12.1. The position of the Past-President will be to advise the President and offer assistance to the National Executive when a change of officers occurs. 12.2. The Past-President shall also perform such other duties as may from time to time by directed by the members of the National Executive.
13.1. The Directors of the corporation shall decide on matters before the National Executive and shall be such as the terms of their engagement call for or the National Executive requires of them. 13.2. The Directors an the National Executive of the corporation will also hold the position of Chair within their Region, and in the event that certain Regional Councils are not operational at the time a position becomes vacant then the election of those Directors will be from and by the general membership.

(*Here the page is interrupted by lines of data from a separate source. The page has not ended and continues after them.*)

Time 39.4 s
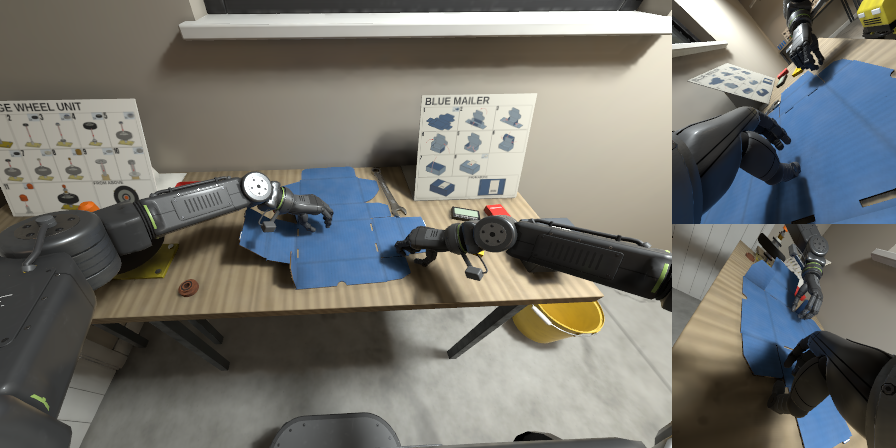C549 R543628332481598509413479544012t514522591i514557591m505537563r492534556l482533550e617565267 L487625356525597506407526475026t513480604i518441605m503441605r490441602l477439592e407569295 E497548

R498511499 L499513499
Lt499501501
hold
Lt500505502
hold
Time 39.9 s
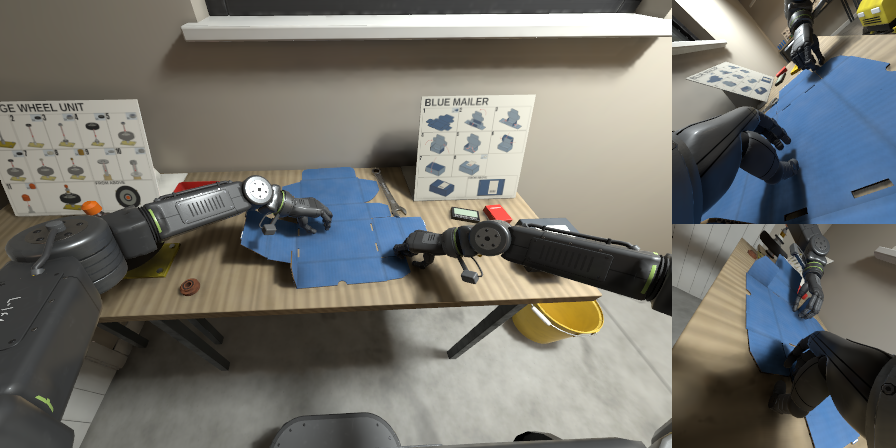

14.1. Every member of the National Executive or Officer of the corporation or other person who has undertaken or is about to undertake any liability on behalf of the corporation or any company controlled by it and their heirs, executors and administrators and estate and effects, respectively, shall be indemnified and saved harmless out the funds of the corporation, from and against: 14.1.1. all, costs, charges and expenses which such member of the National Executive, officer or other person sustains or incurs in or about any action, suit or proceedings which is brought, commenced or prosecuted against them, or in respect of any act, deed matter or thing whatsoever, made, done or permitted by the member, in or about the execution of the duties of this office or in respect of any such liability, 14.1.2. all other costs, charges and expenses which the member sustains or incurs in or about or in relation to affairs thereof, except such cost, charges or expenses as are occasioned by their own willful neglect of default.

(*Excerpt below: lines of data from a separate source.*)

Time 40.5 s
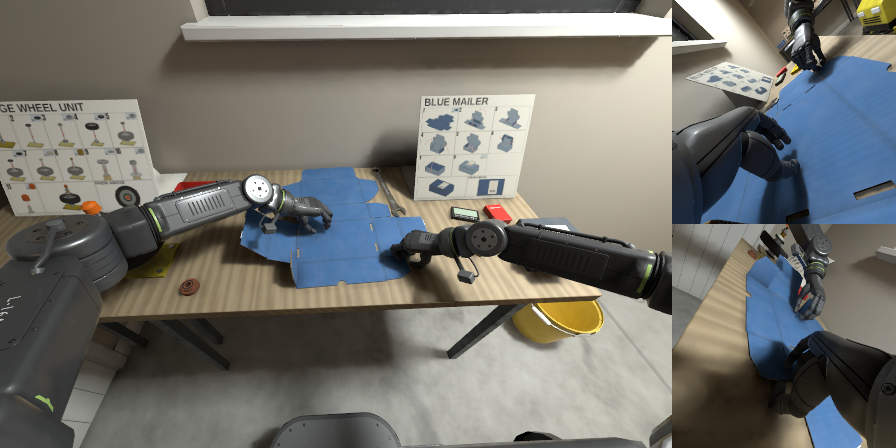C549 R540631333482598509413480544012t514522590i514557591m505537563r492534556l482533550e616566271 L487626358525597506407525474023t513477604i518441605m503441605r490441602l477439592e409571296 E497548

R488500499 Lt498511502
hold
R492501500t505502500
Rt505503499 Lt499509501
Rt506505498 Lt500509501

15.1. Contracts, documents or any instruments in writing requiring the signature of the corporation, shall be signed by the President and one other member of the National Executive and all contracts, documents and instruments in writing so signed shall be binding upon the corporation without any further authorization or formality. 15.2. The members of the National Executive shall have power, by resolution, to appoint an Officer or Officers on behalf of the corporation to sign specific contracts, documents and instrument in writing. 15.3. The directors may give the corporation's power of attorney to any registered dealer in securities for the purposes of the transferring of, and dealing with, any stocks, bonds, and other securities of the corporation. 15.4. The seal of the corporation when required may be affixed to contracts, documents and instruments in writing signed as aforesaid or by any officer or officers appointed by resolution of the National Executive.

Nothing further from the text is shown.